I’m trying to plot a PCA in 3D.
For those who don’t know a PCA is simply plotted as a scatterplot and annotated with arrows that represents some feature of the analyzed objects, with different lengths based on how important that feature is.
This is a 2D example
import numpy as np
import pandas as pd
from scipy.stats import norm
import plotly.express as px
import plotly.graph_objects as go
def make_pca_plot(feature_df, features,
arrowsize = 1,
arrowhead = 1,
arrowscale = 6,
):
pca = PCA()
pca.fit(feature_df[features])
components = pca.fit_transform(feature_df[features])

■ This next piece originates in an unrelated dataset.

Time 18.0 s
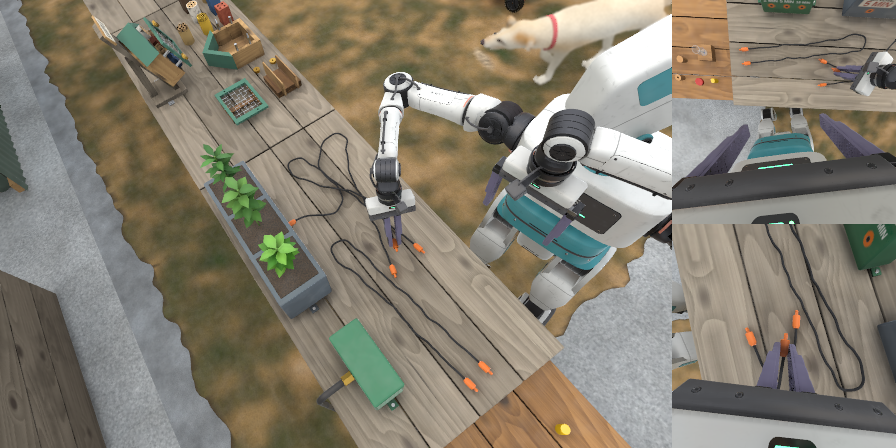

loadings = pca.components_.T * np.sqrt(pca.explained_variance_)
fig = px.scatter(components, x=0, y=1)
for i, feature in enumerate(features):
fig.add_annotation(
ax=0, ay=0,
axref="x", ayref="y",
x=loadings[i, 0]*arrowscale,
y=loadings[i, 1]*arrowscale,
showarrow=True,
arrowsize=arrowsize,
arrowhead=arrowhead,
xanchor="right",
yanchor="top"
)
fig.add_annotation(
x=loadings[i, 0]*arrowscale,
y=loadings[i, 1]*arrowscale,
ax=0, ay=0,
xanchor="center",
yanchor="bottom",
text=feature,
yshift=5,
)
fig.update_layout(title='Total explained variance PC1+PC2: {}'.format(round(pca.explained_variance_ratio_[0:2].cumsum()[-1],2)))
return fig
np.random.seed(10)
testdf = pd.DataFrame({
'A' : np.random.rand(100),
'B' : norm(0,1).rvs(100),
'C' : norm(2,1).rvs(100),
'D' : norm(2,1).rvs(100),
})
make_pca_plot(testdf, testdf.columns)
As you can see there are arrows that start from the origin of the axes and end in set position depending on the loading
variable value for that feature.
I want to obtain the same result in a 3D scatter plot, but I can’t manage to do that. Specifically i do not understand how to set the start of the arrow on the origin.
So far I obtained this
def make_3D_pca_plot(feature_df, features,
arrowsize = 1,
arrowhead = 1,
arrowscale = 6,
):
pca = PCA()
pca.fit(feature_df[features])
components = pca.fit_transform(feature_df[features])
loadings = pca.components_.T * np.sqrt(pca.explained_variance_)
fig = px.scatter_3d(components, x=0, y=1, z=2)
fig.update_layout(
scene = dict(
annotations=[
dict(
# ax=0, ay=0,
showarrow = True,
arrowsize=arrowsize,
arrowhead=arrowhead,
x = loadings[i, 0]*arrowscale,
y = loadings[i, 1]*arrowscale,
z = loadings[i, 2]*arrowscale,
xanchor="center",
yanchor="bottom",
text = feature,
yshift=5,
)
for i, feature in enumerate(features)]
)
)
fig.update_layout(title='Total explained variance PC 1+2+3: {}'.format(round(pca.explained_variance_ratio_[0:3].cumsum()[-1],2)))
return fig
make_3D_pca_plot(testdf, testdf.columns[0:3],
arrowscale=4
)
if i uncomment the ax
or ay
parameter the arrows disappear.
Also you can tweak arrowscale
to see what is happening to the annotations.